A Rare Cause of Arterial Hypertension in a Young Adult: The Role of a Large Renal Cyst ()
1. Introduction
High blood pressure (hypertension) affects millions worldwide and is a leading cause of cardiovascular morbidity and mortality. Arterial hypertension is classified as either primary (essential), accounting for most cases, or secondary, where an identifiable underlying cause exists. Among the causes of secondary hypertension, renal pathologies—including renal artery stenosis, chronic kidney disease, and renal cysts—are well-documented contributors. Although simple renal cysts are generally considered benign and asymptomatic, they can occasionally lead to complications, including hypertension, when they grow large enough to affect renal function.

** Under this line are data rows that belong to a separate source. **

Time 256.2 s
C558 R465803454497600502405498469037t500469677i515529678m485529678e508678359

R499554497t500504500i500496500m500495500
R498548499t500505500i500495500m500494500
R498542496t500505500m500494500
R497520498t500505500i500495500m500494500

This case report discusses a rare presentation of secondary hypertension in a young adult caused by a large simple renal cyst, emphasizing the diagnostic challenges, management strategies, and the importance of monitoring renal abnormalities in hypertensive patients. To understand the impact of renal cysts on hypertension, it is essential to recognize the role of the renin-angiotensin-aldosterone system (RAAS) in blood pressure regulation. The RAAS, which responds to renal perfusion, can be abnormally activated by large cysts compressing the kidney, leading to increased renin production and subsequent hypertension.
2. Case Presentation
A 44-year-old woman was referred for further evaluation of poorly controlled hypertension, which she had been experiencing for the past year. Despite adhering to lifestyle modifications and initial pharmacological interventions, her blood pressure remained consistently elevated above target levels. The patient had no significant medical history prior to this issue, and there was no known family history of hypertension or renal disease.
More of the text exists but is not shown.